Judge of the United States District Court for the District of Massachusetts
- Incumbent
- Assumed office June 10, 2014
- Appointed by: Barack Obama
- Preceded by: Joseph L. Tauro

Chief Magistrate Judge of United States District Court for the District of Massachusetts
- In office 2012 – June 10, 2014

Magistrate Judge of the United States District Court for the District of Massachusetts
- In office April 11, 2005 – June 10, 2014

Personal details
- Born: 1961 (age 64–65) Hartford, Connecticut, U.S.
- Education: Yale University (BA) Columbia University (JD)

= Leo T. Sorokin =

American judge (born 1961)

Leo Theodore Sorokin (born 1961) is a United States district judge of the United States District Court for the District of Massachusetts and former United States magistrate judge of the same court.

==Biography==

Sorokin received a Bachelor of Arts degree, cum laude, in 1983 from Yale College. He received a Juris Doctor in 1991 from Columbia Law School. He served as a law clerk to Judge Rya W. Zobel of the United States District Court for the District of Massachusetts from 1991 to 1992. He worked in private practice at the law firm of Mintz, Levin, Cohn, Ferris, Glovsky and Popeo P.C., from 1992 to 1994.

From 1994 to 1996, he served in the Office of the Attorney General of Massachusetts as assistant attorney general and, from 1996 to 1997, as opinions coordinator in the same office. He served as an assistant federal public defender in Boston, from 1997 to 2005.

===Federal judicial service===

In 2005, he was appointed as a United States magistrate judge in the District of Massachusetts, becoming chief United States magistrate judge in 2012.
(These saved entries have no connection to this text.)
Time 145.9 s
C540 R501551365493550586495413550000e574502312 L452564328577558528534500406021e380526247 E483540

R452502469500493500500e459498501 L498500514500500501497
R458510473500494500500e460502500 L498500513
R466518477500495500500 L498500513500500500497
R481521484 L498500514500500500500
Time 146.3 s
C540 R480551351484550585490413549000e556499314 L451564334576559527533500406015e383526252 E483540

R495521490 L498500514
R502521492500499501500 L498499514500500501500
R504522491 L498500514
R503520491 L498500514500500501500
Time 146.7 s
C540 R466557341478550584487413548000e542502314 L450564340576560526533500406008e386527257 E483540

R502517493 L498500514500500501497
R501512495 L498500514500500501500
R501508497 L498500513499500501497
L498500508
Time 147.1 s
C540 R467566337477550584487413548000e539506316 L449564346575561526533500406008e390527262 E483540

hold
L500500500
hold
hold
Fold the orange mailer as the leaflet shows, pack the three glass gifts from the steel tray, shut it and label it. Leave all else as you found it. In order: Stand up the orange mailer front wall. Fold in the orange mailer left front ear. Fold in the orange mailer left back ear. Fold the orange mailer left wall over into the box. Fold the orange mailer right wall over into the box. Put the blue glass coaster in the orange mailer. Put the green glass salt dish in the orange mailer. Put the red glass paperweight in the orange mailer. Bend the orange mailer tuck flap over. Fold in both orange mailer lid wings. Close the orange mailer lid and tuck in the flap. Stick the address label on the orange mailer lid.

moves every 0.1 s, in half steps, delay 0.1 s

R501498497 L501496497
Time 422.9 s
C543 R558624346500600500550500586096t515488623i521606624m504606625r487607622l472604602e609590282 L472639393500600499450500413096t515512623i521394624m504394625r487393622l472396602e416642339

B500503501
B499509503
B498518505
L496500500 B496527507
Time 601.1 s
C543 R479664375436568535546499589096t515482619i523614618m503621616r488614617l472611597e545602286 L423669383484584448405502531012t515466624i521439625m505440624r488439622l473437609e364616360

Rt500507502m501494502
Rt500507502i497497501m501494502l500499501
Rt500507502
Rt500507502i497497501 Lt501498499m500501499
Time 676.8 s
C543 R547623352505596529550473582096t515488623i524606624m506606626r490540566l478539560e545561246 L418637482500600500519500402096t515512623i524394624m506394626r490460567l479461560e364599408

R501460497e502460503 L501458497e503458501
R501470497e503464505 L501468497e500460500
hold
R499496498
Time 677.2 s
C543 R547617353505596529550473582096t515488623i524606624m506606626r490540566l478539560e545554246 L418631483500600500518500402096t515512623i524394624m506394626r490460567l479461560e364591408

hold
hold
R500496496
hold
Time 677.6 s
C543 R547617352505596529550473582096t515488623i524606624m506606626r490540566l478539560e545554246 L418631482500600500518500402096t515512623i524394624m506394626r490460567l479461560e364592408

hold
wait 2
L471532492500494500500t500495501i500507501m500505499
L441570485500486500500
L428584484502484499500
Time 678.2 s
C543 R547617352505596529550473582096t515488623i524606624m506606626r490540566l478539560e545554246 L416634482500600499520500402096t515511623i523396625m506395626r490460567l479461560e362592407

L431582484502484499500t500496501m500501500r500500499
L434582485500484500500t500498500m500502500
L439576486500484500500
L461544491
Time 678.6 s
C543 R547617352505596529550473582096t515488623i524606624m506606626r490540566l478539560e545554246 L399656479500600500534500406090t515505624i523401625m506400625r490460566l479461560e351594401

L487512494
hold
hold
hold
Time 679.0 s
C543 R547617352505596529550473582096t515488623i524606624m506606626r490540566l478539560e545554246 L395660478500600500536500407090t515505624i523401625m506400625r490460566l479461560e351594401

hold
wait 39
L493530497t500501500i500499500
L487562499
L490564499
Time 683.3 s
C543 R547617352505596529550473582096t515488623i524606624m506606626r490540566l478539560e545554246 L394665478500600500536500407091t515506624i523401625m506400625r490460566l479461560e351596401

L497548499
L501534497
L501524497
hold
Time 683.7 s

On December 19, 2013, President Barack Obama nominated Sorokin to serve as a United States district judge of the United States District Court for the District of Massachusetts, to the seat vacated by Judge Joseph L. Tauro, who assumed senior status on September 26, 2013. He received a hearing before the United States Senate Judiciary Committee on February 25, 2014. On March 27, 2014, his nomination was reported out of committee by a voice vote. On June 5, 2014, Senate Majority Leader Harry Reid filed for cloture on the nomination. On June 9, 2014, the United States Senate invoked cloture on his nomination by a 52–33 vote. On June 10, 2014, his nomination was confirmed by a 91–0 vote. He received his judicial commission on June 10, 2014.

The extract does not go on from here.